Bad connection to FS. command aborted. exception: Call to localhost/127.0.0.1:80 20 failed on local exception: java.io.IOException: javax.security.sasl.SaslExcep tion: GSS initiate failed [Caused by GSSException: No valid credentials provided (Mechanism level: Failed to find any Kerberos tgt)]




The operation fails because we don’t have a Kerberos ticket. We can get one by authenticating to the KDC, using kinit:

% kinit
Password for hadoop-user@LOCALDOMAIN: password
% hadoop fs -put quangle.txt .
% hadoop fs -stat %n quangle.txt
quangle.txt

And we see that the file is successfully written to HDFS. Notice that even though we carried out two filesystem commands, we only needed to call kinit once, since the Kerberos ticket is valid for 10 hours (use the klist command to see the expiry time of your tickets and kdestroy to invalidate your tickets). After we get a ticket, everything works just as it normally would.


Instead of using the three-step Kerberos ticket exchange protocol to authenticate each call, which would present a high load on the KDC on a busy cluster, Hadoop uses delegation tokens to allow later authenticated access without having to contact the KDC again. Delegation tokens are created and used transparently by Hadoop on behalf of users, so there’s no action you need to take as a user beyond using kinit to sign in, but it’s useful to have a basic idea of how they are used.

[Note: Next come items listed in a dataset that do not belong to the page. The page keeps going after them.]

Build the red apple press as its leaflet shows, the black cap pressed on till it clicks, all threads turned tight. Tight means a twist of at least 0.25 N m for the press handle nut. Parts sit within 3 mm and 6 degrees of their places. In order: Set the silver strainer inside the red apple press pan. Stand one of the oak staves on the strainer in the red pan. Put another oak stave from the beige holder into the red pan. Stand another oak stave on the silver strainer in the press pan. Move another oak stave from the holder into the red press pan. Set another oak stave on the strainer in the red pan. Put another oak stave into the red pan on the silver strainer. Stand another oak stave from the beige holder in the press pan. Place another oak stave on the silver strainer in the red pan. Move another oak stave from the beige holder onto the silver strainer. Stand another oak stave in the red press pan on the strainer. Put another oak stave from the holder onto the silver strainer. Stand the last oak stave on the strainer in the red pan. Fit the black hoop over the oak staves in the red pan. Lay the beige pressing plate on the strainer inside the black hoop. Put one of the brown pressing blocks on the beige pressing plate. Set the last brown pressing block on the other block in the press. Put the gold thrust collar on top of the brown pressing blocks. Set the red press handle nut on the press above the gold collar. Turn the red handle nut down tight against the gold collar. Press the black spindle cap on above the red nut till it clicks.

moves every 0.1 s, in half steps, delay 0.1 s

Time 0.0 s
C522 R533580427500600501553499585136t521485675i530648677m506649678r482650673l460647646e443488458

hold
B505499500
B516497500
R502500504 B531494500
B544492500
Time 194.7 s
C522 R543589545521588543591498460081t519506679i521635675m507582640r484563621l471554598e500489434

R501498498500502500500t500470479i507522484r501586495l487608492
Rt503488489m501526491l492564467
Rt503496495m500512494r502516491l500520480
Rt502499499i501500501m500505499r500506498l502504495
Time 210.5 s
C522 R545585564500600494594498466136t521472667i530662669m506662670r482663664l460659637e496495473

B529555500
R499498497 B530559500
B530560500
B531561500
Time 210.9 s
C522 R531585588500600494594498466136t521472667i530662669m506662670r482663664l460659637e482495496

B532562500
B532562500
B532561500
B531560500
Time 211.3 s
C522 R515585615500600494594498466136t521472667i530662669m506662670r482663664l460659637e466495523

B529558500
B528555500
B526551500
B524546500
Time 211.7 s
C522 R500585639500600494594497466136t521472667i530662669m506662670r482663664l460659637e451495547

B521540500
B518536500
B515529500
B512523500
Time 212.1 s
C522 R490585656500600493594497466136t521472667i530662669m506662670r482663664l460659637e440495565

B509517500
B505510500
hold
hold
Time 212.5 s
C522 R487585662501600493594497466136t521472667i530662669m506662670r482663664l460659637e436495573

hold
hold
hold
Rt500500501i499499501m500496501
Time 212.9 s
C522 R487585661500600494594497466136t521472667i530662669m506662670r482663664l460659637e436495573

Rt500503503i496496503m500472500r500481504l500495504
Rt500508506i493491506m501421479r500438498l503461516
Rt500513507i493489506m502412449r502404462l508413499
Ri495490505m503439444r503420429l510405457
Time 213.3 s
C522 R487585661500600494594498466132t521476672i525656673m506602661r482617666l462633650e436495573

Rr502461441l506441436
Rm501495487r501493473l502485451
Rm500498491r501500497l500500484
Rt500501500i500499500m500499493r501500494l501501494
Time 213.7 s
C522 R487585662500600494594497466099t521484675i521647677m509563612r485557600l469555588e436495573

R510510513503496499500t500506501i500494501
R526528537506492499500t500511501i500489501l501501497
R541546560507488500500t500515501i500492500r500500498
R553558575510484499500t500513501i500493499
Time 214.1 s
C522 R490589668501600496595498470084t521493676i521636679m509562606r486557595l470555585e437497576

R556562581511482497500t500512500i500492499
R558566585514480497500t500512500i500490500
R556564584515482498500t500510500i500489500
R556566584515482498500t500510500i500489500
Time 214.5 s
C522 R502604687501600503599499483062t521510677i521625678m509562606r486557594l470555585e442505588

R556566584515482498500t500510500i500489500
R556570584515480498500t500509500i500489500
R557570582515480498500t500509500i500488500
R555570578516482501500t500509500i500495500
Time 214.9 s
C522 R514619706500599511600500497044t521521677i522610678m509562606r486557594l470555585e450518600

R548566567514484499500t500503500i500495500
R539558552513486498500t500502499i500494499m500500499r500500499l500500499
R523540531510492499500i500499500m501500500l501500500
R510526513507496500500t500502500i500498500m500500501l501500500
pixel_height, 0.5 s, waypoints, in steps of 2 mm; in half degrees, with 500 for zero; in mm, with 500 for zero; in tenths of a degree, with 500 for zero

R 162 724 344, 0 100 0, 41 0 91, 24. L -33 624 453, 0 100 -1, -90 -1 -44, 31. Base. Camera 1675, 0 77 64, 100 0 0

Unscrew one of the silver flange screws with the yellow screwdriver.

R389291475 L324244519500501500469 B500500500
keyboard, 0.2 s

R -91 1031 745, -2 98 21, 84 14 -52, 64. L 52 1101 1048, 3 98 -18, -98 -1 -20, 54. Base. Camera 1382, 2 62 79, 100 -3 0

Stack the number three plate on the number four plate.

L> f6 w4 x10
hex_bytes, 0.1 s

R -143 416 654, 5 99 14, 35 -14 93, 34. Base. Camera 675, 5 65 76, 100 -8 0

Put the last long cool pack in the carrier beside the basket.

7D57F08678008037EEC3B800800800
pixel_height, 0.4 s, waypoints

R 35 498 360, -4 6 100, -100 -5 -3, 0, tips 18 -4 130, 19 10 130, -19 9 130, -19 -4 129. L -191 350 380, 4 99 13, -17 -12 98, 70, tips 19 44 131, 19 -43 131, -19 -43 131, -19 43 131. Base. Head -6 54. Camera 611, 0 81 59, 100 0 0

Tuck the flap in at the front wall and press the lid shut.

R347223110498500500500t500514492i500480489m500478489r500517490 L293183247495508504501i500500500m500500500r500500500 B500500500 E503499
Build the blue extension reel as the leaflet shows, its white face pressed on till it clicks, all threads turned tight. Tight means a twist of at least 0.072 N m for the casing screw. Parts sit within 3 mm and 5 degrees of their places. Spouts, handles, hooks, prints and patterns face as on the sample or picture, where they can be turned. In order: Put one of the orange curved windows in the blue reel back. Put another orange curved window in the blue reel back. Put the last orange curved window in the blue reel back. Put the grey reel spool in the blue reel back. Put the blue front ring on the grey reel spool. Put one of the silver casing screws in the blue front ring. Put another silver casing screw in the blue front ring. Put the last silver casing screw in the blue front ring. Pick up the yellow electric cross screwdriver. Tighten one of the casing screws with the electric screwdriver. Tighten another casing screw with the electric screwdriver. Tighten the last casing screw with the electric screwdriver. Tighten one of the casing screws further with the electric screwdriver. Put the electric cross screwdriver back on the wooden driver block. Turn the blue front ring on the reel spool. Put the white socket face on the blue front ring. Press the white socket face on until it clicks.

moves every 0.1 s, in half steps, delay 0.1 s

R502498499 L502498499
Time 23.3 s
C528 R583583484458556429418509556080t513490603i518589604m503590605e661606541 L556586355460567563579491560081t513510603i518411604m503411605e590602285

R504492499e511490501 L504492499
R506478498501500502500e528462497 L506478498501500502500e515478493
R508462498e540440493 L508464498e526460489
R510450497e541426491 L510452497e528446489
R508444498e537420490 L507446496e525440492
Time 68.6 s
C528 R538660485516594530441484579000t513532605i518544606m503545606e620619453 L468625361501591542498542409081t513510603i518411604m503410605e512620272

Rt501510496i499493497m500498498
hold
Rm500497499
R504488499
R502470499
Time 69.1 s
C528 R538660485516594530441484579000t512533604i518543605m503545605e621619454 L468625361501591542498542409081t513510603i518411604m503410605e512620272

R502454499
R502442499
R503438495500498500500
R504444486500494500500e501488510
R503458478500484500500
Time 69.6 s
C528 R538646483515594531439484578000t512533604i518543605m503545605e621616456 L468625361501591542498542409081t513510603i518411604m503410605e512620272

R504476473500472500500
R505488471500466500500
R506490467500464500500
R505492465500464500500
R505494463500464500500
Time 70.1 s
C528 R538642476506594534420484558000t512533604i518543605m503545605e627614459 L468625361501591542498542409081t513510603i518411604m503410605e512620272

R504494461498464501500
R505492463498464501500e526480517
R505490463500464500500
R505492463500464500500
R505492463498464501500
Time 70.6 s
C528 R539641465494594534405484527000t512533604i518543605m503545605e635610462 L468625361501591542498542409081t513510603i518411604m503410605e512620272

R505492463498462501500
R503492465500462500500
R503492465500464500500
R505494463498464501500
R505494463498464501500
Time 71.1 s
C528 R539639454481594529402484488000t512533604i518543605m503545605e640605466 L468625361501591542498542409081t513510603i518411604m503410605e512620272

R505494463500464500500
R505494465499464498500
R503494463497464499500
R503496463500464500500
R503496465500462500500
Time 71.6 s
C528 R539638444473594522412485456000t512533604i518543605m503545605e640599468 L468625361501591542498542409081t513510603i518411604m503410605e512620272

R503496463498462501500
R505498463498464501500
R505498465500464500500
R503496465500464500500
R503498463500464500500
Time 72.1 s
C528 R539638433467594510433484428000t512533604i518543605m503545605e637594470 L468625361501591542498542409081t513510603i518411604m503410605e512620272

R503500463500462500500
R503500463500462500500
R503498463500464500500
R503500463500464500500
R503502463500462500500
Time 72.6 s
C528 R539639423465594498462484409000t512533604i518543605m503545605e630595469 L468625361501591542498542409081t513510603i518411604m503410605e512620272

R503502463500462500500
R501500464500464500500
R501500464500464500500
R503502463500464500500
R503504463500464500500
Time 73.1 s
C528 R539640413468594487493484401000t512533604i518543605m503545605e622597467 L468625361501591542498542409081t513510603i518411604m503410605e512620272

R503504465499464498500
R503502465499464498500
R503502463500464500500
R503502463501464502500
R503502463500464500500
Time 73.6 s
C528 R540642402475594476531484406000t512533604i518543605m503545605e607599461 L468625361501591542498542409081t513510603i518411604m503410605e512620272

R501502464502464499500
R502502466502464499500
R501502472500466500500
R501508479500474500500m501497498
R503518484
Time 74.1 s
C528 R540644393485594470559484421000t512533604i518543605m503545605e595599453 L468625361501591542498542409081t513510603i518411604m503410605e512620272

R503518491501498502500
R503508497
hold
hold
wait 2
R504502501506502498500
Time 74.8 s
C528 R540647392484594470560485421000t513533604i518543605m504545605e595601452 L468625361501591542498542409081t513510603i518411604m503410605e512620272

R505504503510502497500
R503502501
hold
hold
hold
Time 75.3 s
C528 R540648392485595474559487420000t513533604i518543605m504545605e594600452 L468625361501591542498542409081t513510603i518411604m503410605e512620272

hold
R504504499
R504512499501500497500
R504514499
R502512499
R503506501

A delegation token is generated by the server (the namenode in this case) and can be thought of as a shared secret between the client and the server. On the first RPC call to the namenode, the client has no delegation token, so it uses Kerberos to authenticate, and as a part of the response it gets a delegation token from the namenode. In subsequent calls, it presents the delegation token, which the namenode can verify (since it generated it using a secret key), and hence the client is authenticated to the server. When it wants to perform operations on HDFS blocks, the client uses a special kind of delegation token, called a block access token, that the namenode passes to the client in response to a metadata request. 

The client uses the block access token to authenticate itself to datanodes. This is possible only because the namenode shares its secret key used to generate the block access token with datanodes (which it sends in heartbeat messages), so that they can verify block access tokens. Thus, an HDFS block may be accessed only by a client with a valid block access token from a namenode. This closes the security hole in unsecured Hadoop where only the block ID was needed to gain access to a block.